The Grand Budapest Hotel movie review (2014)
The dialogue is contemporary American, with plenty of cursing; the action is often grisly slapstick, with an upping of the imperiled-animal quotient that provided one of the more disquieting scenes of Anderson's last feature, "Moonrise Kingdom." The references are multitudinous, and come from everywhere (one of my favorites is a cable car sequence nodding to Carol Reed's 1940 thriller "Night Train To Munich"). The cast is the usual top-to-bottom array of incredible talent, including, aside from the aforementioned, Matthew Amalric, Willem Dafoe, Jeff Goldblum, Harvey Keitel, Edward Norton, Saoirse Ronan, Léa Seydoux, and Anderson stalwarts Bill Murray, Jason Schwartzman, and Owen Wilson. (Newcomer Tony Revolori plays the young Moustafa.) The settings include not just the hotel but also a dank prison, a heavenly bakeshop, and all manner of horse drawn or steam-driven conveyances.
Although it's packed with incident, there's a stillness to the film that makes looking at it feel as if you're staring at a zoetrope image of a snow globe, while at the same time a stray epithet here or the spectacle of some severed digits there pulls in a different direction, suggesting Anderson's conjured world is subject to tensions that exist entirely outside of it, calling attention to that which is unseen on the screen: an anxious creator who wants everything just so, but can't control the intrusion of vulgarity or cruelty.

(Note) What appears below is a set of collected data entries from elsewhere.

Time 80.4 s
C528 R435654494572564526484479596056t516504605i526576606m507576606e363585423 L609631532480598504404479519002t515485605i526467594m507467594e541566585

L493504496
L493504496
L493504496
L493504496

This tension is reflected in the character of M. Gustave himself, whose air of refinement masks a boyish exuberance and vulgarity, and who is nevertheless revealed at the movie's end to be a human being of absolute nobility.
As much as "The Grand Budapest Hotel" takes on the aspect of a cinematic confection, it does so to grapple with the very raw and, yes, real stuff of humanity from an unusual but highly illuminating angle. "The Grand Budapest Hotel" is a movie about the masks we conjure to suit our aspirations, and the cost of keeping up appearances. "He certainly maintained the illusion with remarkable grace," one character remarks admiringly of another near the end of the movie. "The Grand Budapest Hotel" suggests that sometimes, as a species, that's the best we can do. Anderson the illusion-maker is more than graceful, he's dazzling, and with this movie he's created an art-refuge that consoles and commiserates. It's an illusion, but it's not a lie.